I just sent a bill to my client doing exactly that.
They have a junior dev who used to a hardware gal and then configured networks and somehow became a code. Boss spent lots on money to build an app that the AI basically copy-pasted all over the place. She could not cope (but then she is scared of git and refuses to write tests since they are boring) I was brought in to fix the mess

Ka-Ching!!!

Comment Re:Same old, same old. (Score 2) 30

I don't think it's entirely that. It may be for things like NASA projects where innovation is much more prevalent, but there are other factors in Government projects as a whole. I suspect there's a large element of costs and time frames being deliberately underestimated. If the true costs were stated up front it may be more difficult politically to get something approved. HS2 here in the UK seems to be an example of that. The originally stated costs and time frame were ridiculously low and have risen steeply since, but if the full price had been stated upfront it's doubtful it would have ever got approval. That may well have been a good thing, but that's a discussion for another time. I suspect (but obviously can't prove) that underestimating such things is common in Government projects across the Democratic world so that things get started, then the later rise in costs is easier to sell and often becomes Someone Else's Problem anyway.

Comment Re:Radicalize the moderates. (Score 3, Insightful) 54

It's even worse here in the UK than the US. At least your Government and President campaigned on the platform they are governing on. Nobody there can truthfully claim they didn't know what to expect when they voted Trump in. Labour campaigned on a platform of progressive change, promising to govern for the people. The second they got in power they started clamping down on free speech and banning peaceful protest. It's a coup. They don't have a mandate for this.

The problem with this specific law though is that it wasn't this current Government that brought it in. It was passed by the last lot, who are now claiming they are against it. And the Far Right ReformUK also voted for it but are now pretending they didn't. Vote for Center Left get Far Right. Vote for Center Right get Far Right. Is it any wondser that the most likely next Government is a blatantly Far Right one? We get that whatever we vote for anyway, why bother voting against it?

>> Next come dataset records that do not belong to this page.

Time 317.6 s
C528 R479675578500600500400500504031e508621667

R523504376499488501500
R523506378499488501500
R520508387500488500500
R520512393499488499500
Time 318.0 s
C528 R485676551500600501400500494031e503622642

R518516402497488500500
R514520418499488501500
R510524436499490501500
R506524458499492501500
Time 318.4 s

Comment Re: Useful If Verified (Score 1) 248

I'm as certain as it's possible to be that LLMs are not the path to more accurate AI. They will be a part of it, but statistics just doesn't work that way. They are as accurate as they will ever be. Something else is needed to correct their errors, and to the best of my knowledge nobody knows what that is as yet. These Companies keep claiming they've found it but every time their claims don't stand up to any scrutiny. That's not to say it won't happen in the near future, nobody can predict when that sort of breakthrough will happen. But equally it may not happen for decades if ever. We don't understand how human thought and reasoning works well enough to emulate it yet.

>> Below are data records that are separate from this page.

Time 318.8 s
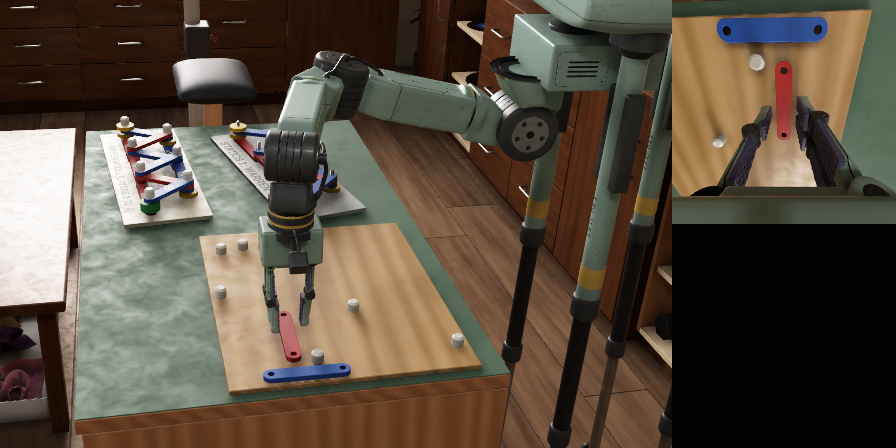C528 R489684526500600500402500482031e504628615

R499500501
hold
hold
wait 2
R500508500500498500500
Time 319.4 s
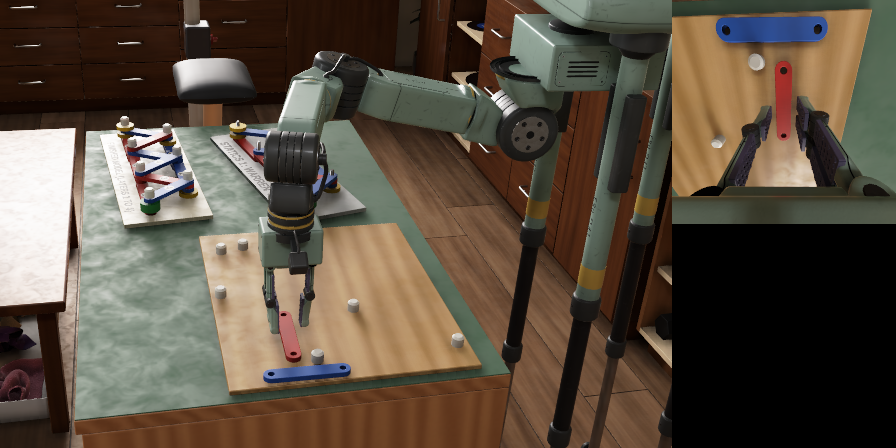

So my answer was based on the models we have now. That's the question that was asked after all. Predicting what may happen in the future is a fool's game, but right now the models we have aren't good enough for anything but the simplest of problems, and only usable on problems that a human has already solved. Using them is the equivalent of looking up the answer to a question every time, and not bothering to remember that answer or understand the subject on the basis that it will always be available to look up. This is also making predictions about the future that may or may not come true.

Your machinist is fine for as long as a CNC lathe is available but without it may be useless. That's still better than a programmer relying on current AI because that lathe can at least do every job conceivable in that domain. In the programming domain AI can't yet and may never be able to.